Le risque de remontée forte des taux d’emprunt à long terme allemands et français nous semble donc lié au comportement des investisseurs non-résidents, qui pourraient être rebutés par une baisse de l’euro.
Ce risque, qui paraît encore lointain, pourrait se rapprocher si des désordres politiques et sociaux dans un ou plusieurs pays fragiles de la Zone euro venaient faire reparler de reconfiguration de la Zone euro ou si la Grèce se dirigeait vers un défaut partiel et donnait des idées aux électeurs de certains pays de la zone.
Aujourd’hui personne ne prend en compte cette possibilité. Il est effectivement difficile d’être short face à un acteur aussi puissant qu’une banque centrale. La banque centrale dispose d’un pouvoir de création monétaire illimitée et ne suit pas les règles comptables et prudentielles qui s’imposent aux banques "de droit commun".
Depuis le 15 janvier dernier, nous avons perdu un gros acheteur — à savoir la Banque nationale suisse (BNS) |
▪ Que se passera-t-il si les acheteurs traditionnels de dettes publiques de la Zone euro disparaissent ?
Depuis le 15 janvier dernier, nous avons perdu un gros acheteur — à savoir la Banque nationale suisse (BNS). Acteur très important sur le marché des changes, la BNS avait accentué la surévaluation des obligations d’Etat allemandes et françaises. Le 6 septembre 2011, la BNS avait officiellement décidé d’instaurer un plancher (le fameux peg) sur la parité euro/franc suisse à 1,20 pour éviter l’appréciation de la monnaie helvétique, considérée comme valeur refuge en période de fortes incertitudes.
Pour défendre ce plancher, la BNS émettait du franc suisse (il n’y a pas de limite technique à la création monétaire ex nihilo d’une banque centrale), lequel franc suisse était vendu sur le marché des changes contre achats d’euros. Et l’essentiel de ces euros achetés l’était sous forme de titres d’Etat allemands et français.

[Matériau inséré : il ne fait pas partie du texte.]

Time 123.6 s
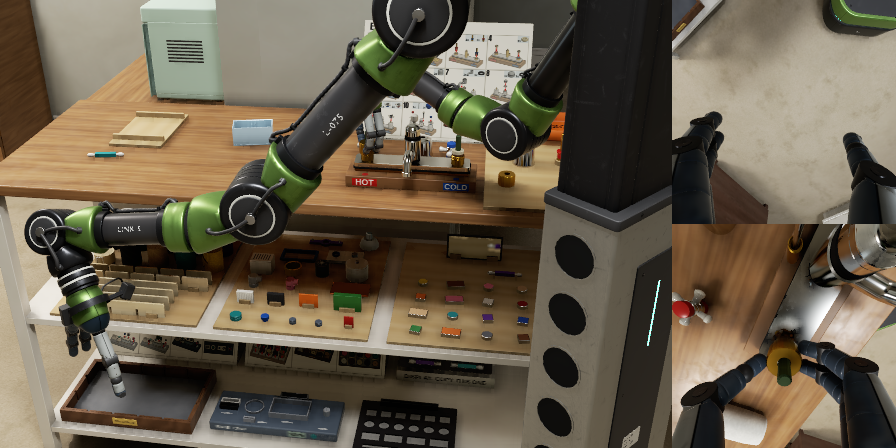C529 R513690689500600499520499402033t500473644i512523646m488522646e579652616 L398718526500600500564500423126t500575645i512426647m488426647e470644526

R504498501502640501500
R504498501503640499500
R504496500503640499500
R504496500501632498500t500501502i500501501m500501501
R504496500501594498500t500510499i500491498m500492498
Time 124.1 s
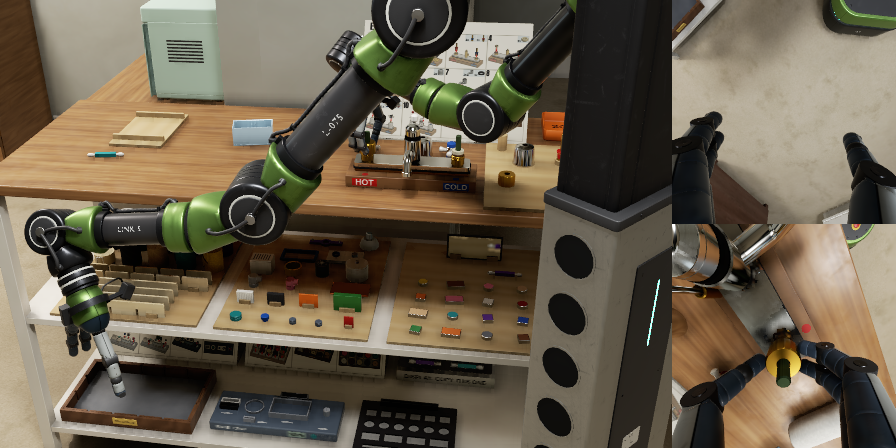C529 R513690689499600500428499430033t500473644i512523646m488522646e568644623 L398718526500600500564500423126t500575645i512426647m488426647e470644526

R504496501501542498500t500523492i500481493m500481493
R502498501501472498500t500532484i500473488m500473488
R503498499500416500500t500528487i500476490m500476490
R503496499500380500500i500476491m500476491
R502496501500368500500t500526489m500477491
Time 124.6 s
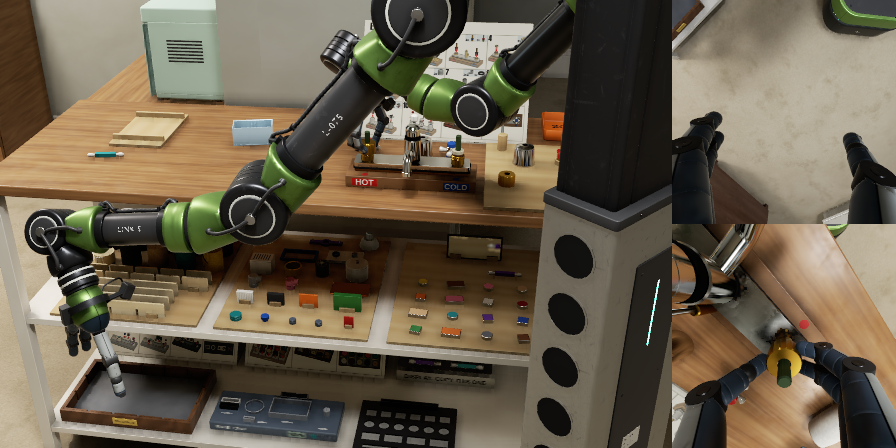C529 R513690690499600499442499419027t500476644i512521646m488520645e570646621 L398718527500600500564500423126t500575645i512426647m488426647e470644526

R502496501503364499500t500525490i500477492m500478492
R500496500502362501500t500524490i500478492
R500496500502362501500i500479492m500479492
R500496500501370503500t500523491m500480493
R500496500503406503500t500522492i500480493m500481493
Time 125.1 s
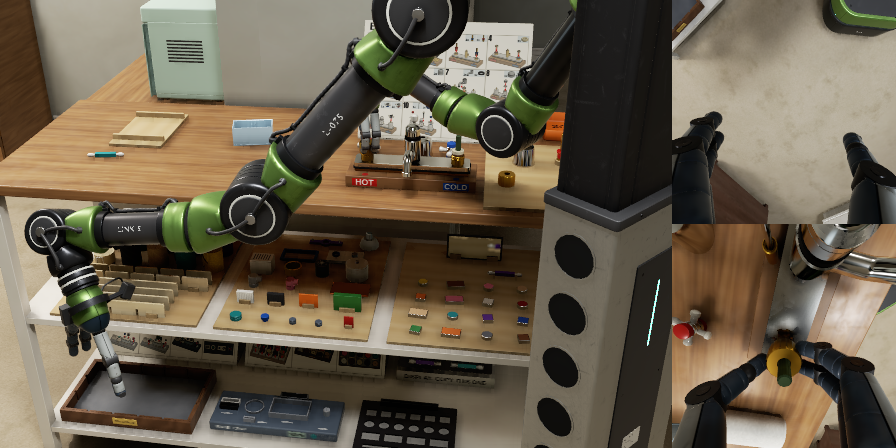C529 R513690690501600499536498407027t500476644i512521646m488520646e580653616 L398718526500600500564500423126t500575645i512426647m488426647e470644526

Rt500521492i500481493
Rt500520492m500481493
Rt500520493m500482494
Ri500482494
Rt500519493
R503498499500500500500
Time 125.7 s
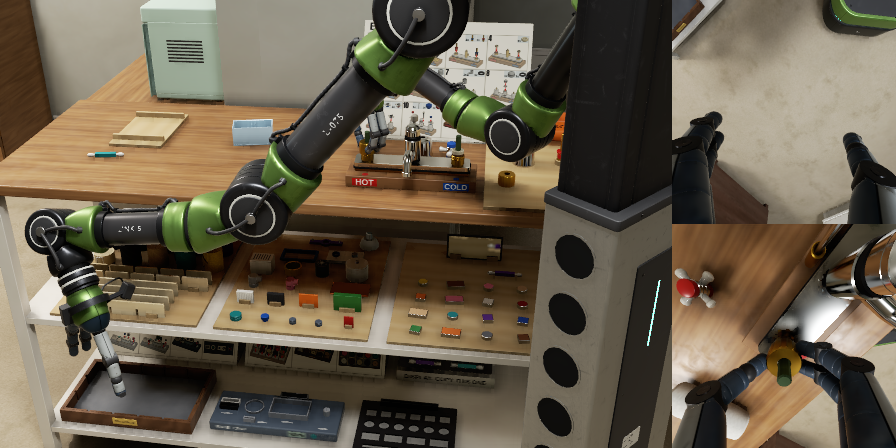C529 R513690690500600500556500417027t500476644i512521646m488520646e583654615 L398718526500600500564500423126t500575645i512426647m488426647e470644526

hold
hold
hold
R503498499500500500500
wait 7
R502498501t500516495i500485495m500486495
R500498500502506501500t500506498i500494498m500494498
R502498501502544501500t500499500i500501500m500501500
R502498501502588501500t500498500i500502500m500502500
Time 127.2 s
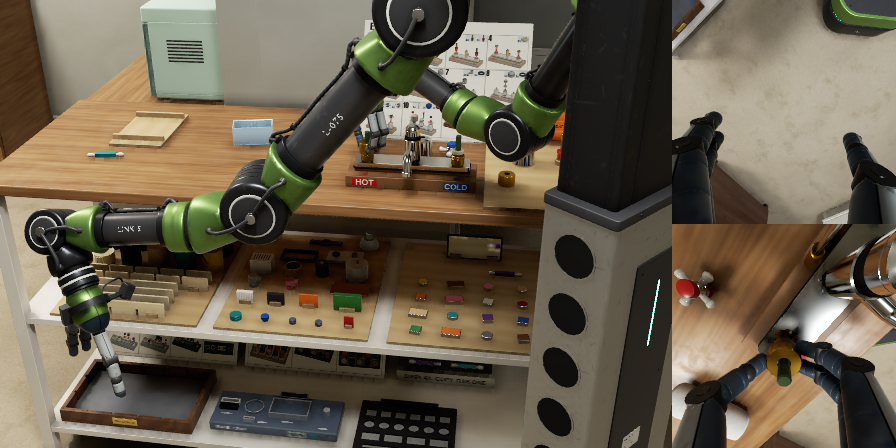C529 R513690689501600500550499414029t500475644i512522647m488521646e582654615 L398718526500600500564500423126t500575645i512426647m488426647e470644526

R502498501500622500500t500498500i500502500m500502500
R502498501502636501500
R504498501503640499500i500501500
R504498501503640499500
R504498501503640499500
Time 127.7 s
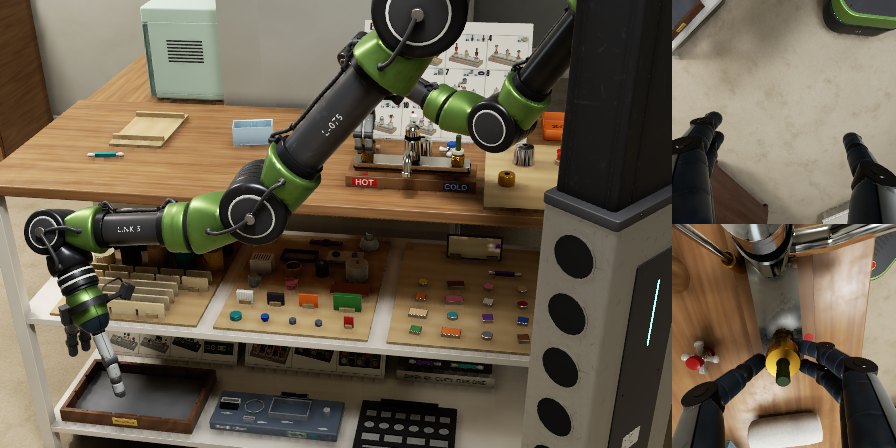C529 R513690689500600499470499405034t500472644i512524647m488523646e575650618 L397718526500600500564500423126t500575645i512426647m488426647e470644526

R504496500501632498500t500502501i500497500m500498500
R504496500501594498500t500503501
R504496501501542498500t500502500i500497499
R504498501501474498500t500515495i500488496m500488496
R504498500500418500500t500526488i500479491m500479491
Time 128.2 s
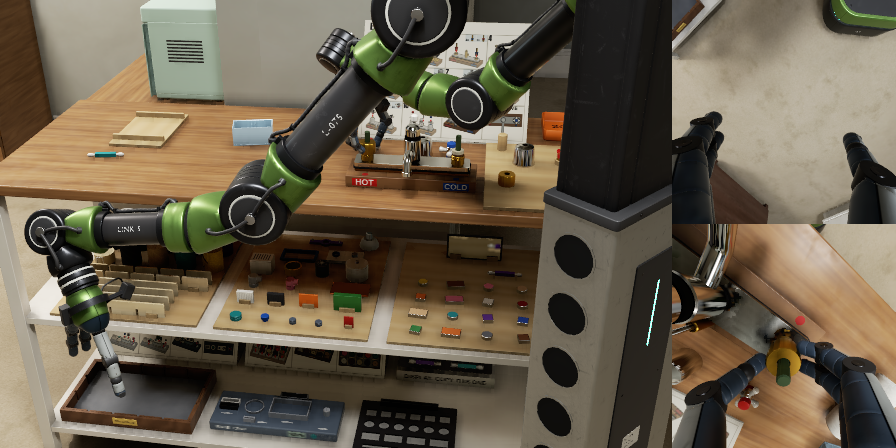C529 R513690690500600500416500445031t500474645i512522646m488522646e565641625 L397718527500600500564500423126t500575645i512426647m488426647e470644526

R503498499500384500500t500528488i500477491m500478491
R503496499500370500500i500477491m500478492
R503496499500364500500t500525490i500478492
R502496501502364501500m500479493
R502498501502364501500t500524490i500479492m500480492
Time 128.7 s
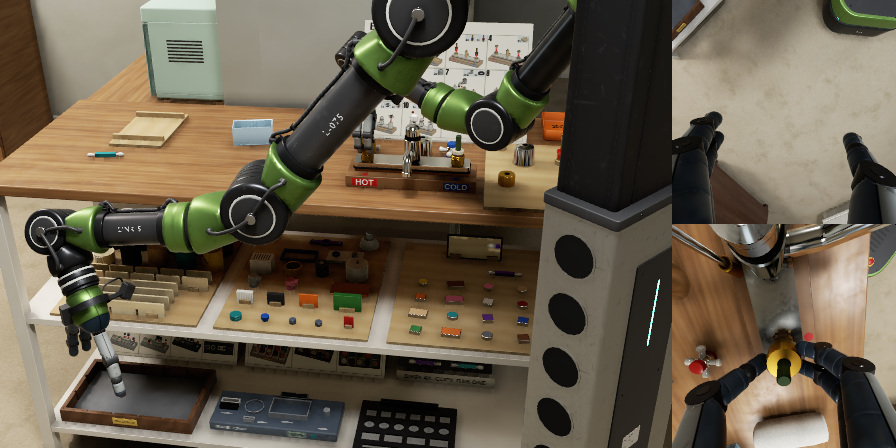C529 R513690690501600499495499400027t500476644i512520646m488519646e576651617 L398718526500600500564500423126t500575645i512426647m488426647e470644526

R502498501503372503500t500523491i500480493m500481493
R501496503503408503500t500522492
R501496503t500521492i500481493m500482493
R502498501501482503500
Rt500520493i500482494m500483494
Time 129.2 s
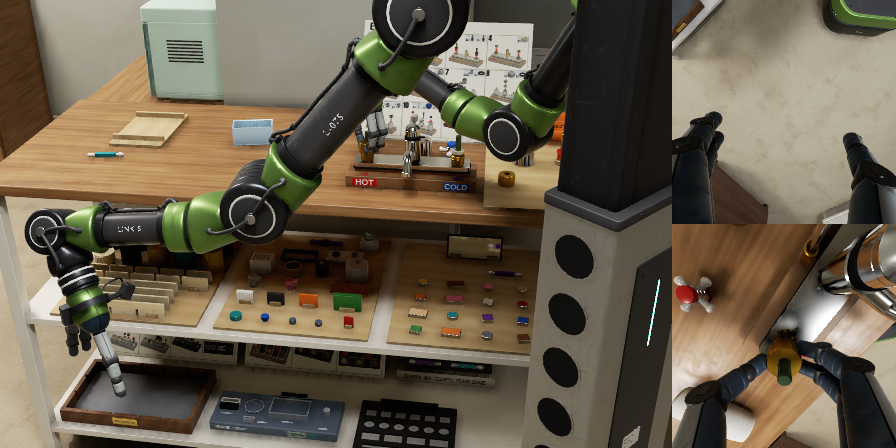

La BNS vient de remettre en cause ce peg à la surprise générale. La disparition de cet acheteur massif de dette publique française notamment sera sans doute largement compensée par le QE de la BCE, mais ceci va évidemment peser sur le change.
Les achats importants de titres d’Etat par les banques centrales étrangères ne sont pas non plus illimités. Par exemple, si les excédents commerciaux de certains pays émergents se réduisent, ils n’auront plus de quoi investir sur les marchés obligataires étrangers et deviendront vendeurs. De même, si certaines devises émergentes se déprécient suite à des déséquilibres des paiements courants, les banques centrales des pays concernés n’auront plus besoin de créer de la monnaie nationale et de la vendre contre euro, dollar ou sterling pour acheter des Treasuries américains, des Gilts britanniques, des Bund allemands ou des OAT françaises.
Tant que la BCE et les banques centrales nationales réussissent à travers le QE à absorber les éventuelles ventes ou la réduction des achats d’obligations d’Etat en euros, le risque de remontée des taux longs est faible. C’est encore aujourd’hui le scénario le plus probable (scénario 1 à 50%).
En revanche, si les ventes d’obligations de la Zone euro devenaient supérieures à la monétisation des dettes publiques nationales par les banques centrales nationales et aux achats mutualisés de ces mêmes dettes publiques par la BCE, les taux remonteraient. Alors soit Mario Draghi serait obliger d’intensifier son QE (scénario 2 à probabilité de 30%)… soit le marché reprendrait la main (scénario 3 à probabilité de 20%)
Les achats mensuels de mars à juin 2015 dans le cadre du QE de la BCE confirmeront ou infirmeront ces anticipations.